Further Characterization of the Type 3 Ryanodine Receptor (RyR3) Purified from Rabbit Diaphragm

Takashi Murayama, Toshiharu Oba^¶, Eisaku Katayama, Hideto Oyamada^**, Katsuji Oguchi^**, Masakazu Kobayashi, Kazuyuki Otsuka, and Yasuo Ogawa

From the  Department of Pharmacology, Juntendo University School of Medicine, Tokyo 113-8421, the ^¶ Department of Physiology, Nagoya City University Medical School, Nagoya 467-8601, the  Department of Fine Morphology, Institute of Medical Science, The University of Tokyo, Tokyo 108-8639, ^** Department of Pharmacology, School of Medicine, Showa University, Tokyo 142-8555, and  Fujisawa Pharmaceutical Co. Ltd., Osaka 541-8541, Japan

We characterized type 3 ryanodine receptor (RyR3) purified from rabbit diaphragm by immunoaffinity chromatography using a specific antibody. The purified receptor was free from 12-kDa FK506-binding protein, although it retained the ability to bind 12-kDa FK506-binding protein. Negatively stained images of RyR3 show a characteristic rectangular structure that was indistinguishable from RyR1. The location of the D2 segment, which exists uniquely in the RyR1 isoform, was determined as the region around domain 9 close to the corner of the square-shaped assembly, with use of D2-directed antibody as a probe. The RyR3 homotetramer had a single class of high affinity [³H]ryanodine-binding sites with a stoichiometry of 1 mol/mol. In planar lipid bilayers, RyR3 displayed cation channel activity that was modulated by several ligands including Ca²⁺, Mg²⁺, caffeine, and ATP, which is consistent with [³H]ryanodine binding activity.

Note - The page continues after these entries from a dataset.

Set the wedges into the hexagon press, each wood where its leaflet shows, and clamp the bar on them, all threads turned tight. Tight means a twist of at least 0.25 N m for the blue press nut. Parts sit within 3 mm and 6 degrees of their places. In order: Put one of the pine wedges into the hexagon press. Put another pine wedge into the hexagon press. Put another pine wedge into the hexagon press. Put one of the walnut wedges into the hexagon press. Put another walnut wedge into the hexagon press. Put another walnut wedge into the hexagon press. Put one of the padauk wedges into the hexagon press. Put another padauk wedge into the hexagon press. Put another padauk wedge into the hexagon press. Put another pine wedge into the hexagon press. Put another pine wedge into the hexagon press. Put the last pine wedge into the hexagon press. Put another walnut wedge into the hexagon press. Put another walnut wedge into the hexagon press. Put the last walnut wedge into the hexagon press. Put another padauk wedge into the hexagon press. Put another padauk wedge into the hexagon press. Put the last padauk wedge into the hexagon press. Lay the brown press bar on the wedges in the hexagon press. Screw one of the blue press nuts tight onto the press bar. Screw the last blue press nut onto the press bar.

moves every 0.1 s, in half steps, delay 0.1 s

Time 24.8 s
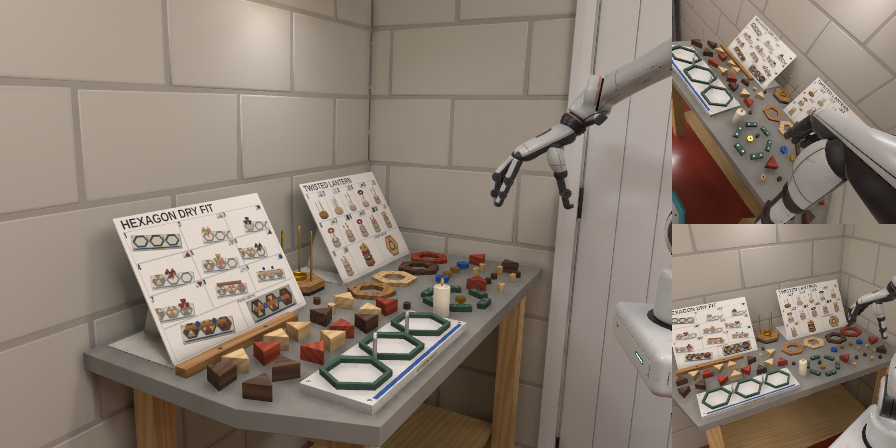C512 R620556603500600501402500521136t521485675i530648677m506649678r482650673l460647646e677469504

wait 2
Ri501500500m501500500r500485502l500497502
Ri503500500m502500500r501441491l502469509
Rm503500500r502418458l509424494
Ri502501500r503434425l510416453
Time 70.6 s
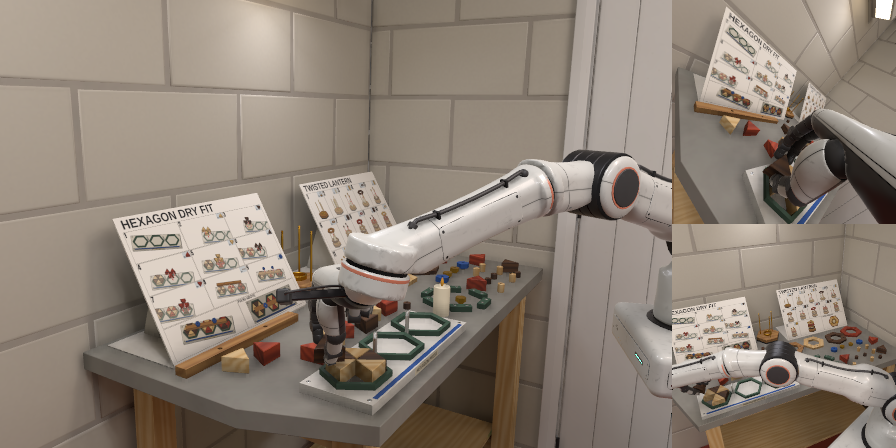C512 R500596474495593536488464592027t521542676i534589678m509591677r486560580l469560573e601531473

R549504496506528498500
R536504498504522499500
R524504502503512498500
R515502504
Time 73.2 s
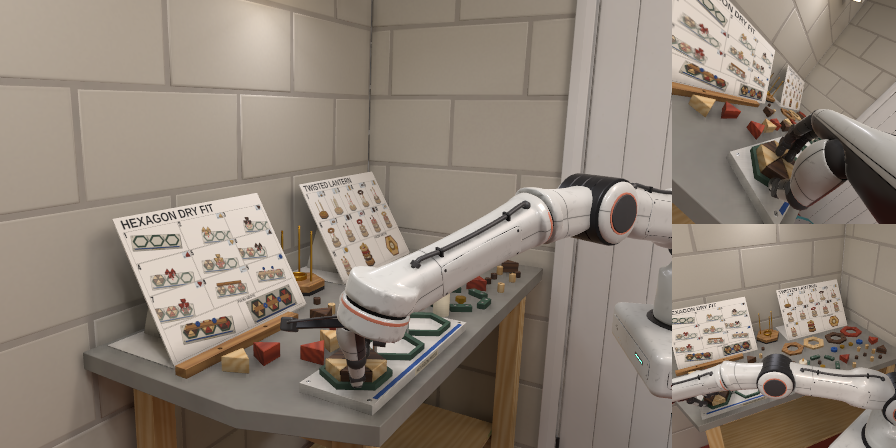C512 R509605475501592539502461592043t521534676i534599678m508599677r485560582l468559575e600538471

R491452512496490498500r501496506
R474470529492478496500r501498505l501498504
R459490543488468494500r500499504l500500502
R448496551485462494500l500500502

RyR3 showed a slightly larger unit conductance and a longer mean open time than RyR1. Whereas RyR1 showed two classes of channel activity with distinct open probabilities (P_o), RyR3 displayed a homogeneous and steeply Ca²⁺-dependent activity with P_o ~1. RyR3 was more steeply affected in the channel activity by sulfhydryl-oxidizing and -reducing reagents than RyR1, suggesting that the channel activity of RyR3 may be transformed more precipitously by the redox state. This is also a likely explanation for the difference in the Ca²⁺ dependence of RyR3 between [³H]ryanodine binding and channel activity.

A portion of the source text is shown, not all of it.